Step 2: Kernel Communication
Having multiple machines cooperating on the same problem entails the need of communication between running kernels. How is it going to work?
As usual, we started looking at what was already in place. It turns out that Dataiku (written in Java) already had a protocol to communicate with its kernels (usually written in Python). We extended this protocol to allow direct “Python kernel to Python kernel” communication.
It is also worth noting that all networking questions were trivialized by the Kubernetes network model. It guarantees that all pods have an IP address in the cluster’s network and they can talk to each other regardless of their physical location (i.e., the node they are running on).
Finally, we need an efficient way to send Python objects over the network for different data structures. Cloudpickle was the simplest choice because it is able to serialize anything. Unfortunately, it had some known performance and robustness issues when dealing with large payloads — especially with old versions of Python — that we must support. At the end of the day, we ended up implementing a hybrid serialization scheme based on a mix of cloudpickle and custom serializers for large objects.
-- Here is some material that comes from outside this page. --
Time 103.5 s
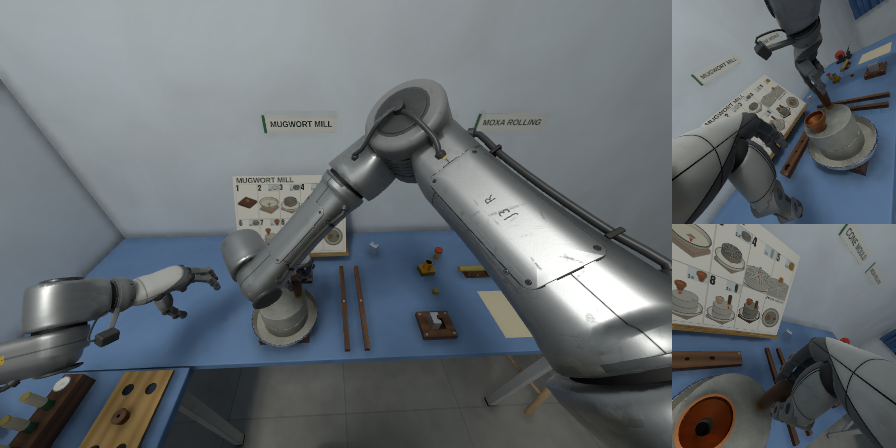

It’s worth noting that Dask follows a similar hybrid approach, probably for the same reasons.
Step 3: Add Infrastructure to Spawn Remote Workers
The main infrastructure we needed was a mechanism in Dataiku that allows a kernel to request remote worker kernels whenever needed.
Step 4: Implementing Remote Workers
So, what do we have at this point?
- HP search code supports any worker as long as they implement the new worker interface.
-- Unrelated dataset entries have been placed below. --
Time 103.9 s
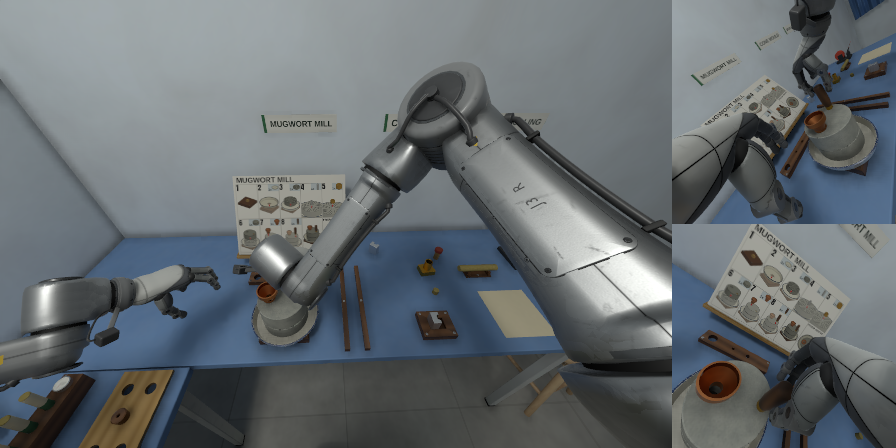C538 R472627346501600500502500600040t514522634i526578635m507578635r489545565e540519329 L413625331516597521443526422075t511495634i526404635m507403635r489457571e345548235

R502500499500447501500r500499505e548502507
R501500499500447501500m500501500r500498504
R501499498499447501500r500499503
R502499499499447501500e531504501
- The master kernel is able to spawn remote worker kernels and talk to them.
The last module we need is an actual remote worker client implementation which:
- Conforms to the new worker interface, so that it can be used by the scheduler seamlessly
- Spawns a remote worker when it starts, transfers the data, and forwards the execution of tasks to the remote worker server
Figure 6 is a diagram showing how the client and server parts of the new remote worker interact together and with the scheduler. The remote worker client runs in the master kernel and the remote worker server runs in the remote worker kernel.
We performed some measurements in order to ensure the implementation was performing as expected. The following chart shows the time spent during HP search depending on the number of remote workers. As we can see, the performance increases almost linearly with the number of workers.
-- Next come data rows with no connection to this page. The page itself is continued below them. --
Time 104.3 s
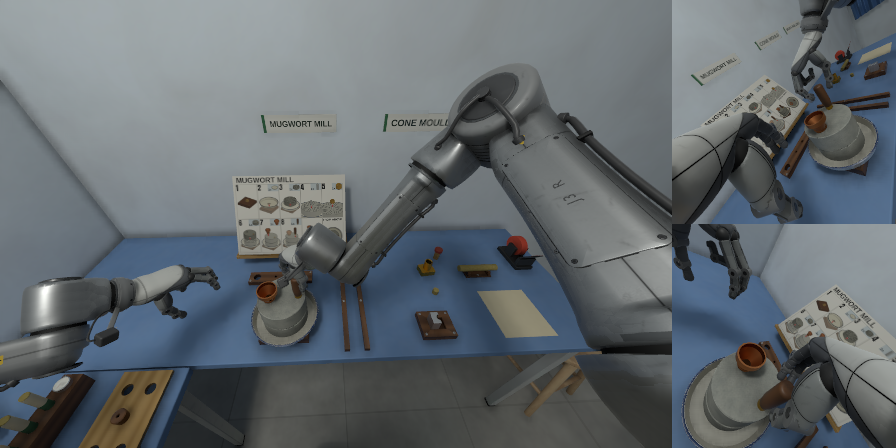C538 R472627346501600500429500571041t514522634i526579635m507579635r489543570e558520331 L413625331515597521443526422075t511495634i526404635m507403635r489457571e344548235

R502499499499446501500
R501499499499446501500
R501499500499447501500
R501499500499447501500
The difference with the “theoretical optimal duration” in Figure 7 becomes more visible when many workers are used. It comes from several factors:
- Remote container startup time
- Data serialization and network overhead
We’ve reached the end of our journey. I hope you enjoyed the ride and that you now have a better understanding of the kind of problems we tackle at Dataiku. I want to emphasize one last thing: this article was not really about implementing distributed HP search. What this article was really about is how we started implementing distributed computing capabilities natively into Dataiku. HP search was a perfect candidate for that due to its embarrassingly parallel nature, and it will also greatly benefit our users. This project opens the door to even more exciting projects!